Very turbid or very cold water may require prolonged contact time; let stand up to several hours prior to use, if possible. To ensure that Cryptosporidium is killed, water must stand for 15 hours before drinking.

Portable filters currently on the market will provide various degrees of protection against microbes. Reverse-osmosis type filters provide protection against viruses, bacteria, and protozoa, but they are expensive, are larger than most filters used by backpackers, and the small pores on this type of filter are rapidly plugged by muddy or cloudy water. In addition, the membranes in some filters can be damaged by chlorine in water. Microstrainer filters with pore sizes in the 0.1- to 0.3-micrometer range can remove bacteria and protozoa from drinking water, but they do not remove viruses. To kill viruses, users of microstrainer filters are advised to disinfect the water after filtration with iodine or chlorine as described above. Filters with iodine-impregnated resins are most effective against bacteria; the iodine will kill some viruses, but the contact time with the iodine in the filter is too short to kill Giardia in cold water and will not kill Cryptosporidium. Proper selection, operation, care, and maintenance of water filters is essential to producing safe water. The manufacturers’ instructions should be followed. NSF International, an independent testing company, tests and certifies water filters for their ability to remove protozoa (Giardia and Cryptosporidium), but not for their ability to remove bacteria or viruses. Few published reports in the scientific literature have evaluated the efficacy of specific brands or models of filters against bacteria and viruses in water. Until such information becomes available, CDC cannot identify which specific brands or models of filters are most likely to remove bacteria and viruses. For more information about how to select a proper water filter, read the CDC brochure entitled “You can prevent cryptosporidiosis”. A list of filters that have passed NSF tests for parasite removal is available at the NSF International web site. Printed versions can be obtained by calling 1-800-673-8010 or by writing to NSF at 3475 Plymouth Road, P.O. Box 130140, Ann Arbor, MI  48113-0140.

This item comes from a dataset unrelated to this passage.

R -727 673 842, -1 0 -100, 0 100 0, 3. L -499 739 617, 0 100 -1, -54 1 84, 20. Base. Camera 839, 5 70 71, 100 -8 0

As a last resort, if no source of safe drinking water is available or can be obtained, tap water that is uncomfortably hot to touch may be safer than cold tap water; however, proper disinfection, filtering, or boiling is still advised.

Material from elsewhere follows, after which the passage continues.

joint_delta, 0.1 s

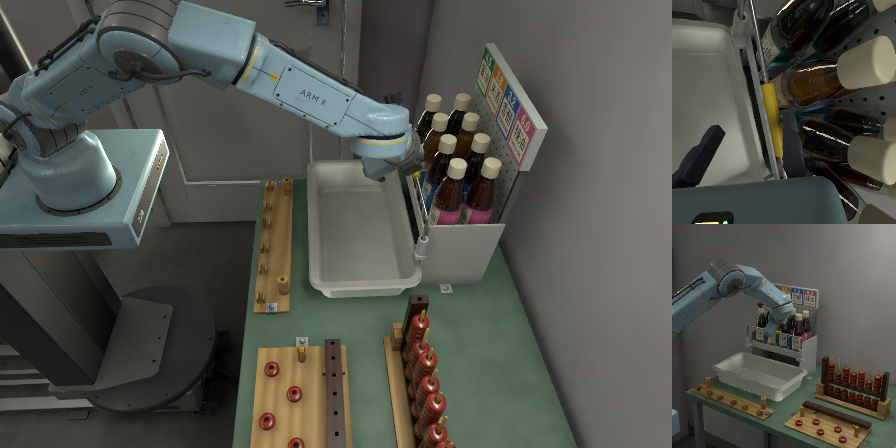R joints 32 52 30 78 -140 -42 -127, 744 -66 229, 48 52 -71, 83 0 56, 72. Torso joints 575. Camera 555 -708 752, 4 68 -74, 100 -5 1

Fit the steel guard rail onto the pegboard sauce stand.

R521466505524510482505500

To avoid illness, food should be selected with care. All raw food is subject to contamination. Particularly in areas where hygiene and sanitation are inadequate, the traveler should be advised to avoid salads, uncooked vegetables, and unpasteurized milk and milk products such as cheese, and to eat only food that has been cooked and is still hot, or fruit that has been peeled by the traveler. Undercooked and raw meat, fish, and shellfish may carry various intestinal pathogens. Cooked food that has been allowed to stand for several hours at ambient temperature may provide a fertile medium for bacterial growth and should be thoroughly reheated before serving. Consumption of food and beverages obtained from street food vendors has been associated with increased risk of illness. The easiest way to guarantee a safe food source for an infant younger than 6 months is to breast-feed the child . If the infant has already been weaned from the breast, formula prepared from commercial powder and boiled water is the safest and most practical food.

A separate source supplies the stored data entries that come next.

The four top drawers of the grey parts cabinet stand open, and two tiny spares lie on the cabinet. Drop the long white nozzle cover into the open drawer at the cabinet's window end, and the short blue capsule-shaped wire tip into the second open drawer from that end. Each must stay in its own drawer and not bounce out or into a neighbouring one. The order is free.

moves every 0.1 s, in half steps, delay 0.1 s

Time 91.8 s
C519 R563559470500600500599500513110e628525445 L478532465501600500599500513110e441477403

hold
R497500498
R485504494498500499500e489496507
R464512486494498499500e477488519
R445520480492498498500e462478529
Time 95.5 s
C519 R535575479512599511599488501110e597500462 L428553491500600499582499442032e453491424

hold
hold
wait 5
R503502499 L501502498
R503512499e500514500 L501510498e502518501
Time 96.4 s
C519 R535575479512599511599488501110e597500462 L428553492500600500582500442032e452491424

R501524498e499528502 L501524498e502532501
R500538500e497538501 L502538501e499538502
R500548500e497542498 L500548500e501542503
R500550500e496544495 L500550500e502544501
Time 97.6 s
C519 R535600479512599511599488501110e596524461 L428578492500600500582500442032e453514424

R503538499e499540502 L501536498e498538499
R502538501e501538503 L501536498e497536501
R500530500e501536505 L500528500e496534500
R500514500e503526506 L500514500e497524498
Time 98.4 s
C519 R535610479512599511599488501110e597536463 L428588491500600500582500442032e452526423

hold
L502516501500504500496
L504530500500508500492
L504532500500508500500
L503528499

Some species of fish and shellfish can contain poisonous biotoxins, even when well cooked. The most common type of fish poisoning in travelers is ciguatera fish poisoning. Barracuda is the most toxic fish and should always be avoided. Red snapper, grouper, amberjack, sea bass, and a wide range of tropical reef fish contain the toxin at unpredictable times. The potential for ciguatera poisoning exists in all subtropical and tropical insular areas of the West Indies, the Pacific Ocean, and the Indian Ocean where the implicated fish species are eaten.

Cholera cases have occurred among persons who ate crab brought back from Central America by travelers. Travelers should not bring perishable seafood with them when they return.